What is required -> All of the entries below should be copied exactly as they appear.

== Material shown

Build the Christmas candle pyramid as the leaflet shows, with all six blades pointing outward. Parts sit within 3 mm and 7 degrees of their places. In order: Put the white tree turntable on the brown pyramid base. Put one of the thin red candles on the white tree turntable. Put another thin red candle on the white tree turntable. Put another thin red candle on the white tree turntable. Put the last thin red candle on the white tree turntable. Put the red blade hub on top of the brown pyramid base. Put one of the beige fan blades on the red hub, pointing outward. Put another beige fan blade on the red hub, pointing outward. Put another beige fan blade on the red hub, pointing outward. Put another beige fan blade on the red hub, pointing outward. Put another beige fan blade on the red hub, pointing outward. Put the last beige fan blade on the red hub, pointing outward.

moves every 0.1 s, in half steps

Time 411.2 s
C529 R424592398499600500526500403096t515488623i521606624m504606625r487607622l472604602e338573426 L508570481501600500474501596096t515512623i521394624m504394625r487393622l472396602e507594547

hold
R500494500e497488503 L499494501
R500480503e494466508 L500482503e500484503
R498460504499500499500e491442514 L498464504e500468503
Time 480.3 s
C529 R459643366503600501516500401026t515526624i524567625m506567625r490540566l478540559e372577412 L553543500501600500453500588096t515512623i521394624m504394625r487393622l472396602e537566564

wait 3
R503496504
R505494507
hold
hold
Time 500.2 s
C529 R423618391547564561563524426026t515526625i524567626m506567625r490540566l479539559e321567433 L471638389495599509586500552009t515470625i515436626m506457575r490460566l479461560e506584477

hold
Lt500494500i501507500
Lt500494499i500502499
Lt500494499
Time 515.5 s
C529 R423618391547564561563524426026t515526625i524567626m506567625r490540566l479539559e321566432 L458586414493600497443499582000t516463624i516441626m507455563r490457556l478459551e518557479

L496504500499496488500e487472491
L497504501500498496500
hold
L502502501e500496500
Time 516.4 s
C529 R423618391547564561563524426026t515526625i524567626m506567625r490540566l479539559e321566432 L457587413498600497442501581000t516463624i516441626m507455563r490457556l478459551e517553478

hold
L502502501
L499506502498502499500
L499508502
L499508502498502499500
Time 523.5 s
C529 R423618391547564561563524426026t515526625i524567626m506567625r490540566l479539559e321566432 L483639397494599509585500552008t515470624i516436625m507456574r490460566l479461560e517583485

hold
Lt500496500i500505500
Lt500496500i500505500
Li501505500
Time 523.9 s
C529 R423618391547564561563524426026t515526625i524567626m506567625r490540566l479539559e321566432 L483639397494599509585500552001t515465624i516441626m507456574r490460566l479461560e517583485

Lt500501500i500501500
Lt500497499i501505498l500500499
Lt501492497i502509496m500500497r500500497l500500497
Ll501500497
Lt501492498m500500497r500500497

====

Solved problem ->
Build the Christmas candle pyramid as the leaflet shows, with all six blades pointing outward. Parts sit within 3 mm and 7 degrees of their places. In order: Put the white tree turntable on the brown pyramid base. Put one of the thin red candles on the white tree turntable. Put another thin red candle on the white tree turntable. Put another thin red candle on the white tree turntable. Put the last thin red candle on the white tree turntable. Put the red blade hub on top of the brown pyramid base. Put one of the beige fan blades on the red hub, pointing outward. Put another beige fan blade on the red hub, pointing outward. Put another beige fan blade on the red hub, pointing outward. Put another beige fan blade on the red hub, pointing outward. Put another beige fan blade on the red hub, pointing outward. Put the last beige fan blade on the red hub, pointing outward.

moves every 0.1 s, in half steps

Time 411.2 s
C529 R424592398499600500526500403096t515488623i521606624m504606625r487607622l472604602e338573426 L508570481501600500474501596096t515512623i521394624m504394625r487393622l472396602e507594547

hold
R500494500e497488503 L499494501
R500480503e494466508 L500482503e500484503
R498460504499500499500e491442514 L498464504e500468503
Time 480.3 s
C529 R459643366503600501516500401026t515526624i524567625m506567625r490540566l478540559e372577412 L553543500501600500453500588096t515512623i521394624m504394625r487393622l472396602e537566564

wait 3
R503496504
R505494507
hold
hold
Time 500.2 s
C529 R423618391547564561563524426026t515526625i524567626m506567625r490540566l479539559e321567433 L471638389495599509586500552009t515470625i515436626m506457575r490460566l479461560e506584477

hold
Lt500494500i501507500
Lt500494499i500502499
Lt500494499
Time 515.5 s
C529 R423618391547564561563524426026t515526625i524567626m506567625r490540566l479539559e321566432 L458586414493600497443499582000t516463624i516441626m507455563r490457556l478459551e518557479

L496504500499496488500e487472491
L497504501500498496500
hold
L502502501e500496500
Time 516.4 s
C529 R423618391547564561563524426026t515526625i524567626m506567625r490540566l479539559e321566432 L457587413498600497442501581000t516463624i516441626m507455563r490457556l478459551e517553478

hold
L502502501
L499506502498502499500
L499508502
L499508502498502499500
Time 523.5 s
C529 R423618391547564561563524426026t515526625i524567626m506567625r490540566l479539559e321566432 L483639397494599509585500552008t515470624i516436625m507456574r490460566l479461560e517583485

hold
Lt500496500i500505500
Lt500496500i500505500
Li501505500
Time 523.9 s
C529 R423618391547564561563524426026t515526625i524567626m506567625r490540566l479539559e321566432 L483639397494599509585500552001t515465624i516441626m507456574r490460566l479461560e517583485

Lt500501500i500501500
Lt500497499i501505498l500500499
Lt501492497i502509496m500500497r500500497l500500497
Ll501500497
Lt501492498m500500497r500500497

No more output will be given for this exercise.